Any per­son­al God who is suf­fi­cient­ly omnipo­tent to cre­ate ex nihi­lo a uni­verse of hun­dreds of bil­lions of galax­ies, each with hun­dreds of bil­lions of stars and plan­et sys­tems and all the rich detail they must con­tain, could sure­ly fid­dle with genet­ic muta­tions, or even the radioac­tive decay of nuclei, with such finesse and inscrutable plan that mere­ly human observers might think them random.

Which is to say, the biol­o­gy teach­er­s’s orig­i­nal state­ment went beyond what is sci­en­tif­i­cal­ly prov­able or dis­prov­able. Sci­en­tists should stick to describ­ing what hap­pens and how it hap­pens, in the way most con­sis­tent with the avail­able evi­dence, and leave alone any­thing that smacks of ulti­mate causal­i­ty or purpose.

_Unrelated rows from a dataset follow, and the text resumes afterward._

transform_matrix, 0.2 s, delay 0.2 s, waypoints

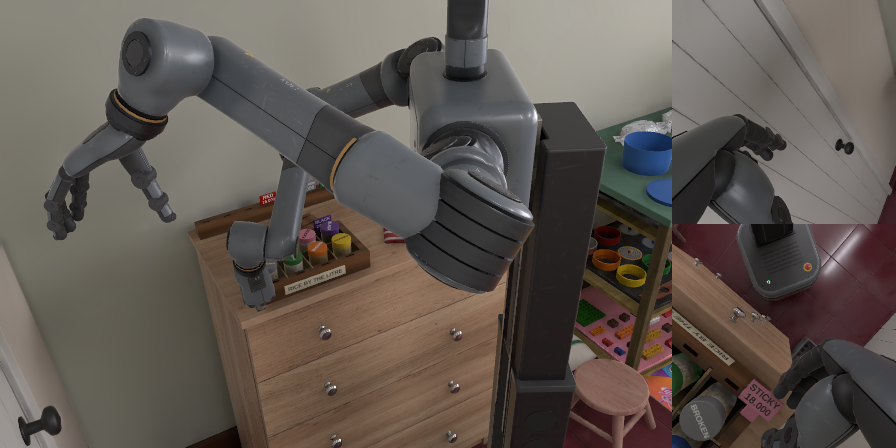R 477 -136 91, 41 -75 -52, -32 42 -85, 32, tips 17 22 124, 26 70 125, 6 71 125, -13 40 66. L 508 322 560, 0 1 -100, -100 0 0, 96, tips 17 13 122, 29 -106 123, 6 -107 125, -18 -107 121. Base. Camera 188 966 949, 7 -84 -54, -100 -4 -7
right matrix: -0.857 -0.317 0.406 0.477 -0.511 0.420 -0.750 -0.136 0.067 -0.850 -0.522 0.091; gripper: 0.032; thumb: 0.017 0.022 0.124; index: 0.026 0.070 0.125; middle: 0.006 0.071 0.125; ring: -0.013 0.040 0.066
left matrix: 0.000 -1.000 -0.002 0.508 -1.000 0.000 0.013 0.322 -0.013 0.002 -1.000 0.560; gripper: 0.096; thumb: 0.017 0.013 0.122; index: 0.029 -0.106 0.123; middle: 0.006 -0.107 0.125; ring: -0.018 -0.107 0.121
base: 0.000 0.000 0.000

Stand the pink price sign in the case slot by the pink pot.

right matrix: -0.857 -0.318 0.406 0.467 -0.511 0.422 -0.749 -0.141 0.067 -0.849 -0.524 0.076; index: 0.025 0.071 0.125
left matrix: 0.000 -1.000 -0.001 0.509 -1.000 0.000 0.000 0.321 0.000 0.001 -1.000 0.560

By the same token, pro­po­nents of Intel­li­gent Design and oth­er non-empir­i­cal accounts of cre­ation should stay the heck out of the sci­ence cur­ricu­lum. Such mat­ters, pro and con, belong in the province of phi­los­o­phy and the­ol­o­gy, not biology.

But obvi­ous­ly, we have not heard the end of the thou­sand mon­keys. They have been clat­ter­ing at their type­writ­ers at least since Dar­win’s time, and they are not about to go away.

In the mean­time, I for one choose to believe that if I had super­vi­sion of a thou­sand mon­keys, not for a thou­sand years, but, say, a mil­lion gen­er­a­tions, a suf­fi­cient sup­ply of bananas, a durable boot, and the right to decide which mon­keys get time off for pro­cre­ation, soon­er or lat­er I would wit­ness a crea­ture who sat at its machine and thought­ful­ly typed: “Arise, fair sun, and kill the envi­ous moon, who is already sick and pale with grief that thou her maid art far more fair than she.”